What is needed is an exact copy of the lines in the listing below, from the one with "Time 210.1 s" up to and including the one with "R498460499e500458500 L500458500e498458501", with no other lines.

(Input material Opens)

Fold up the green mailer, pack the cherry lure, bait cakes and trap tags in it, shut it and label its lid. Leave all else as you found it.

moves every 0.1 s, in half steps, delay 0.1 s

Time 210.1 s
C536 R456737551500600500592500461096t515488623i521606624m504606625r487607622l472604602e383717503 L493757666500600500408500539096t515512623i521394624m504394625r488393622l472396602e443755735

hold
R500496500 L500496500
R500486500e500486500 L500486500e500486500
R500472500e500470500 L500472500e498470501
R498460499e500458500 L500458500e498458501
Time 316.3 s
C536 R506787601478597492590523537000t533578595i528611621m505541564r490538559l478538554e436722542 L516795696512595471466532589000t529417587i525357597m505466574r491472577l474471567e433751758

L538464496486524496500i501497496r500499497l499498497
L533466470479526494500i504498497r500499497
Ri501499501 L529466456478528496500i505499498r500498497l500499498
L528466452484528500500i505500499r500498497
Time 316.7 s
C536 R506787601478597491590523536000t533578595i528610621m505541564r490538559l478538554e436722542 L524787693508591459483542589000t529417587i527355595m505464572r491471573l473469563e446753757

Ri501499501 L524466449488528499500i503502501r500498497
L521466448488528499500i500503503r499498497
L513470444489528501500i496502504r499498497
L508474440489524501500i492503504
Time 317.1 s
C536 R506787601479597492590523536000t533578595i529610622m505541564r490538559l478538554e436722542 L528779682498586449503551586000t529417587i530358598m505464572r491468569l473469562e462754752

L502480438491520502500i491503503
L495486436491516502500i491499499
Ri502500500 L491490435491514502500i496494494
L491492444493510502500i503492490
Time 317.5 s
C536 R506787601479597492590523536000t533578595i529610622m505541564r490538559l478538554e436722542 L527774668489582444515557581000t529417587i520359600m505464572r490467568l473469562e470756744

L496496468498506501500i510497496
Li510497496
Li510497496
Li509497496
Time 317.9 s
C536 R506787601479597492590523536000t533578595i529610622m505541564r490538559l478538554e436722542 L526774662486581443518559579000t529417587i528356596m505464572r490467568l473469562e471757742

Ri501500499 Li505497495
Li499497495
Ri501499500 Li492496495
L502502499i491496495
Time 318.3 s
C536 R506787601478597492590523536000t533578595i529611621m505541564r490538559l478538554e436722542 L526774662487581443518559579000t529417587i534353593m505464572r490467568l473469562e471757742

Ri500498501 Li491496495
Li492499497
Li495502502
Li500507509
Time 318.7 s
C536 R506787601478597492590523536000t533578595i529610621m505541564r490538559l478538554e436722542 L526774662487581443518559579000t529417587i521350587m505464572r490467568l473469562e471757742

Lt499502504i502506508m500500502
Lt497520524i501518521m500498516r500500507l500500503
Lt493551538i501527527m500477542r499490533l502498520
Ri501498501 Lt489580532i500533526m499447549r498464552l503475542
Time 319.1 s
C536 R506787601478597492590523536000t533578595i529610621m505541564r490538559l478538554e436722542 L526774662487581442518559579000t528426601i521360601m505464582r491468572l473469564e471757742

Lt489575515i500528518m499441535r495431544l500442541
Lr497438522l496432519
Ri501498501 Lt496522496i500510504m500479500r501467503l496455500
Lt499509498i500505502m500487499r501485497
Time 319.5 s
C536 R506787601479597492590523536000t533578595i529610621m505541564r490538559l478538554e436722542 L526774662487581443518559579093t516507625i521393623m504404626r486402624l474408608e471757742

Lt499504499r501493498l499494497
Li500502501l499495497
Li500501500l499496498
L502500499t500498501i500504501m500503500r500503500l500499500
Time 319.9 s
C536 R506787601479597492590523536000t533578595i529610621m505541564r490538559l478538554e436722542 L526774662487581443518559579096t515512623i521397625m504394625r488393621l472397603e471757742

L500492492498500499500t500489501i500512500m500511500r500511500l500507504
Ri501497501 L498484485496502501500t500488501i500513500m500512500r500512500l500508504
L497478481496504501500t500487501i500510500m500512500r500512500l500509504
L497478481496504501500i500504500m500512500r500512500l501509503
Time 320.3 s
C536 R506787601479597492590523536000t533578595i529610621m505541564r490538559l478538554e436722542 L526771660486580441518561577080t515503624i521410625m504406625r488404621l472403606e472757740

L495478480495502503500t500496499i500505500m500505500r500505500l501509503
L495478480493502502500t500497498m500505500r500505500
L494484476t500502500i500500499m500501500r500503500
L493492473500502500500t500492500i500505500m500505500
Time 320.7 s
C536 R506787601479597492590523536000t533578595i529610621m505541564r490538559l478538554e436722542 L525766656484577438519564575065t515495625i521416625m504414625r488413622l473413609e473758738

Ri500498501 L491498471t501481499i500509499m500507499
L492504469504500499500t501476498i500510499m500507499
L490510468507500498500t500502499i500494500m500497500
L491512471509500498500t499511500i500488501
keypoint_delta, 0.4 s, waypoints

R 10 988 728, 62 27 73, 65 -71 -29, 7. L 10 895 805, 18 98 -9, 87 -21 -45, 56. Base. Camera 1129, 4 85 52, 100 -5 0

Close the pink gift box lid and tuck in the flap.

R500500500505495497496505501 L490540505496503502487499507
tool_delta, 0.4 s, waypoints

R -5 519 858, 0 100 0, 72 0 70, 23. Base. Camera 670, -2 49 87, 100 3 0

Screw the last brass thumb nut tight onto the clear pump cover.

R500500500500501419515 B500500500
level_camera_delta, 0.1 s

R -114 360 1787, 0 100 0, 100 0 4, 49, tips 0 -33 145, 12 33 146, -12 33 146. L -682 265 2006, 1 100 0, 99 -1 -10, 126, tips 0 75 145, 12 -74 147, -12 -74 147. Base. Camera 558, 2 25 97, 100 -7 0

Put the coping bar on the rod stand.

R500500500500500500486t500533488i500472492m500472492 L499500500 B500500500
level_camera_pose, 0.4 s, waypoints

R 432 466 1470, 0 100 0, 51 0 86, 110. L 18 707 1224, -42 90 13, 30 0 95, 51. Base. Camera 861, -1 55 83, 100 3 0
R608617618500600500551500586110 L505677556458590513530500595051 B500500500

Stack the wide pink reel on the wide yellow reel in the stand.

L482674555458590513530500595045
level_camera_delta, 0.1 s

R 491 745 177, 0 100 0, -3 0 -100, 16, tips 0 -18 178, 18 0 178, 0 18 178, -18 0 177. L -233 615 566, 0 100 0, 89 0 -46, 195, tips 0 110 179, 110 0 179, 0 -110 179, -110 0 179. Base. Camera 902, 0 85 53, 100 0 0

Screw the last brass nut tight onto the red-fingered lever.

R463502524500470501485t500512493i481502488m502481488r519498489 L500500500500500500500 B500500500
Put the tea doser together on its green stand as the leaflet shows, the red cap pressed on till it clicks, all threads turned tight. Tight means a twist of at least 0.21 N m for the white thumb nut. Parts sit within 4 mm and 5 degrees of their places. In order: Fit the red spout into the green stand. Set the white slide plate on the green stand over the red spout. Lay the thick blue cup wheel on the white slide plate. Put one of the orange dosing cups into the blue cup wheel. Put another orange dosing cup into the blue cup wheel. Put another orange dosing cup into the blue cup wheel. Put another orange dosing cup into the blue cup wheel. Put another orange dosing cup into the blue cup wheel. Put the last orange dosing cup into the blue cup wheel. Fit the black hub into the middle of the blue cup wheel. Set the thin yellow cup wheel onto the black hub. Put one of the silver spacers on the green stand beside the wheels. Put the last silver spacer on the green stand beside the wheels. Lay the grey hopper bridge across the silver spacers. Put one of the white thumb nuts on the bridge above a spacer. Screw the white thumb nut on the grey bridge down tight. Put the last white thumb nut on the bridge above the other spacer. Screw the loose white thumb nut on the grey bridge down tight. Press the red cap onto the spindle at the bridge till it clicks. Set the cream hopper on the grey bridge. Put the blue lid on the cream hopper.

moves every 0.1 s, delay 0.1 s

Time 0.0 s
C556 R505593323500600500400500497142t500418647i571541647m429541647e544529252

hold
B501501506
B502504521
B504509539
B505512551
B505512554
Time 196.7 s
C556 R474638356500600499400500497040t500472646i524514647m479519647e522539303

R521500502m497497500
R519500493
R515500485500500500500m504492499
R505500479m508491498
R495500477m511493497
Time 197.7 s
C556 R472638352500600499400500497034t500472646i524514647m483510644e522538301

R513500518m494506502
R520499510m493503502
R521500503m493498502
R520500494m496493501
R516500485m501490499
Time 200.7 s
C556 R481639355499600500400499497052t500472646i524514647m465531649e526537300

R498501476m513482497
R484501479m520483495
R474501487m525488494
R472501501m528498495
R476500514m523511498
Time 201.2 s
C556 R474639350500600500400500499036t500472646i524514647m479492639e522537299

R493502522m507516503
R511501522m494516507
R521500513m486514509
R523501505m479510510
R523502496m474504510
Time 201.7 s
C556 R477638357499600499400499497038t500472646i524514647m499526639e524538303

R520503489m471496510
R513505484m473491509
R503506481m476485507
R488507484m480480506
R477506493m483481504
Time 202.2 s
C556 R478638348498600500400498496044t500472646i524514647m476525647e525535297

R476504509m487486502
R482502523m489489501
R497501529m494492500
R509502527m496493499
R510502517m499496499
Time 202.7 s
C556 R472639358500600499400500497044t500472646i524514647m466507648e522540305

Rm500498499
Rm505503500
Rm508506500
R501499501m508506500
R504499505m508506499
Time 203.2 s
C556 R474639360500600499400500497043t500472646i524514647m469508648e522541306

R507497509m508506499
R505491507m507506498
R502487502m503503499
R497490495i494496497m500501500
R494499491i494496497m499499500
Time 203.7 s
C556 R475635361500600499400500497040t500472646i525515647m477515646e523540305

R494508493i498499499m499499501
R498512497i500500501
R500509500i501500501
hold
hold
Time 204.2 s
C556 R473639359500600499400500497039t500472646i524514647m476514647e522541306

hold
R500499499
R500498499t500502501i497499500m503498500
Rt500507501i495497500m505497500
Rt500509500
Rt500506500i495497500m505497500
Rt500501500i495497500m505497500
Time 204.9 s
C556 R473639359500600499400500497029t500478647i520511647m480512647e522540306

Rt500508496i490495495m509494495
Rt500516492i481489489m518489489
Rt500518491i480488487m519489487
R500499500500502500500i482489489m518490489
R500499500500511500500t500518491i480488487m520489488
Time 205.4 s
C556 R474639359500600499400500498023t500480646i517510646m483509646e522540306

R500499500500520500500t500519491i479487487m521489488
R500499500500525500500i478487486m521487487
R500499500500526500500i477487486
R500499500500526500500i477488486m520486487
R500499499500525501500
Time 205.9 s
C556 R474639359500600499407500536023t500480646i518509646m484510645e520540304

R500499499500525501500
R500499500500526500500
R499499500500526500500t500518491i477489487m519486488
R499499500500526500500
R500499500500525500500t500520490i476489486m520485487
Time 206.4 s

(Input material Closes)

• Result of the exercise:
Time 210.1 s
C536 R456737551500600500592500461096t515488623i521606624m504606625r487607622l472604602e383717503 L493757666500600500408500539096t515512623i521394624m504394625r488393622l472396602e443755735

hold
R500496500 L500496500
R500486500e500486500 L500486500e500486500
R500472500e500470500 L500472500e498470501
R498460499e500458500 L500458500e498458501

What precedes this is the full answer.